2008 Cash Bonus for Named Executive Officers
     The Committee also approved the award of cash bonuses to the named executive officers listed in the table below, to be paid upon achievement of the following corporate bonus objectives established by the Committee and subject to reduction if the goals are not achieved:
    Achievement of specified 2008 annual revenue and gross margin goals, subject to 25% reduction of bonus if not achieved.
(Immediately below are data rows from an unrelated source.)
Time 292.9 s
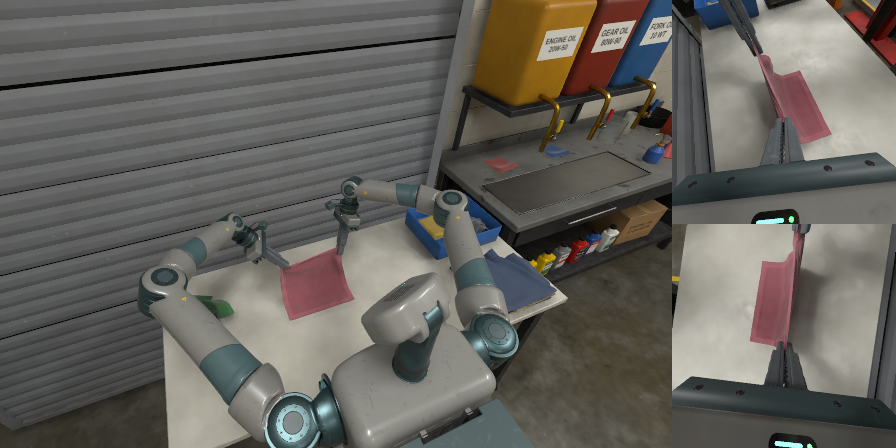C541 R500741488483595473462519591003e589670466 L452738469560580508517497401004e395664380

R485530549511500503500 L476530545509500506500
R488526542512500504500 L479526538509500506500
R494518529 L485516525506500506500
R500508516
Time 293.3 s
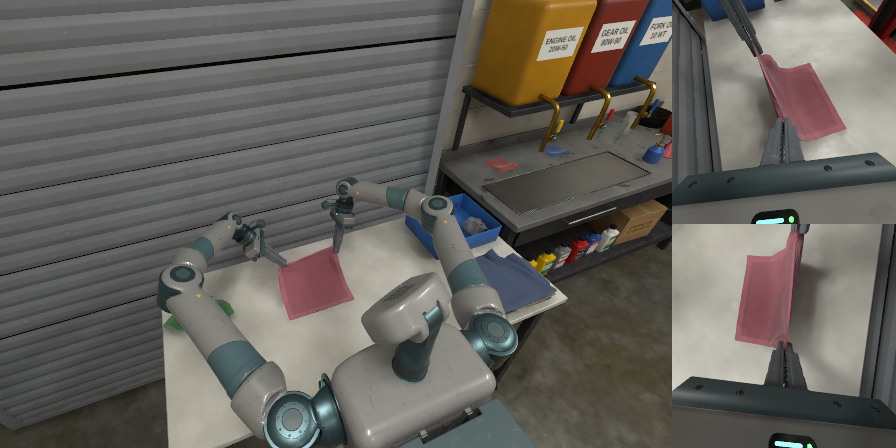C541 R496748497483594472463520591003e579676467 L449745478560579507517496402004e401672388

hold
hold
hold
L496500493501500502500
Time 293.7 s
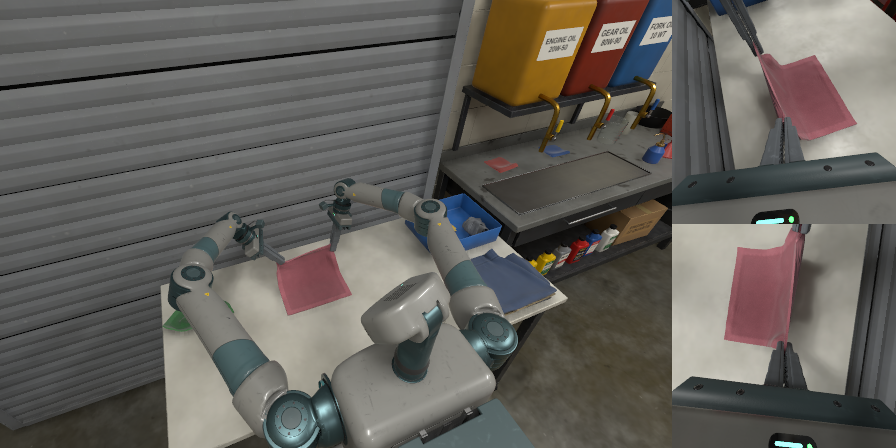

    Completion of Phase 3 clinical development activities for Lymphoseek and filing of the new drug application for Lymphoseek with the United States Food and Drug Administration by December 31, 2008, subject to 50% reduction of bonus if not achieved.
    Discretionary bonus, equal to 25% of the total bonus objective.
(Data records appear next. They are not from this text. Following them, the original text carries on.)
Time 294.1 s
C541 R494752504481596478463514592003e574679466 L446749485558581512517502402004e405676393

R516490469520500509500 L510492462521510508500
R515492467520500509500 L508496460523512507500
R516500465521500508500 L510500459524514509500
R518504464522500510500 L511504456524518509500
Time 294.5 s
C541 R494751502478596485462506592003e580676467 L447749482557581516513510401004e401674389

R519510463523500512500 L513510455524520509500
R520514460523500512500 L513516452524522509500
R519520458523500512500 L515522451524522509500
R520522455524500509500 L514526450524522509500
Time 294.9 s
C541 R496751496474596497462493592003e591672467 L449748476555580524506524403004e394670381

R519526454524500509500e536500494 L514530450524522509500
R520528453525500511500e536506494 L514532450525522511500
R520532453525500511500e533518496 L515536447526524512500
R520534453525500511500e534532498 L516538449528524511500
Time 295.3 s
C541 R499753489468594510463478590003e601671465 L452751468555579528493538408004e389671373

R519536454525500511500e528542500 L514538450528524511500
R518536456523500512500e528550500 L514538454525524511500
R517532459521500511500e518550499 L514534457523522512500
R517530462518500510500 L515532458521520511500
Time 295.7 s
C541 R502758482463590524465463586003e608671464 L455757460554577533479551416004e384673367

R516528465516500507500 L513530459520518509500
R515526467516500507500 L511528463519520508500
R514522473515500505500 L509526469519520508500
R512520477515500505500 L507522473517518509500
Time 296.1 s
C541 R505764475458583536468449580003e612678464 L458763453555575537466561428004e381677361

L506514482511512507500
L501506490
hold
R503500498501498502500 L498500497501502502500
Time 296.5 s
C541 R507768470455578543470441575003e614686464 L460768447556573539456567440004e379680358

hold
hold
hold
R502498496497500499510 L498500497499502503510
     The final amount of any cash bonus to be paid to the named executives will be subject to the determination of the Committee at a meeting to be held after the delivery of the financial statements of the Company for the year ending December 31, 2008, and adjusted by the weighting percentage, if any of the overall corporate objectives were not achieved.
         
        2008 Maximum Cash Bonus
Name   Position   Amount
David C. Bupp
  President and Chief Executive Officer   $80,000
 
       
Brent L. Larson
  Vice President, Finance, Chief    
 
  Financial Officer, Treasurer and    
 
  Secretary   $30,000
 
       
Anthony K. Blair
  Vice President, Manufacturing Operations   $31,400
2009 Cash Bonus for Named Executive Officers
     In addition, the Committee established cash bonus performance goals for the named executive officers listed in the table above, to be paid in the first quarter of 2010 in amounts to be determined by the Committee upon achievement of the following corporate goals, and subject to reduction if the goals are not achieved:
    Achievement of specified 2009 annual revenue and gross margin goals, subject to 25% reduction of bonus if not achieved.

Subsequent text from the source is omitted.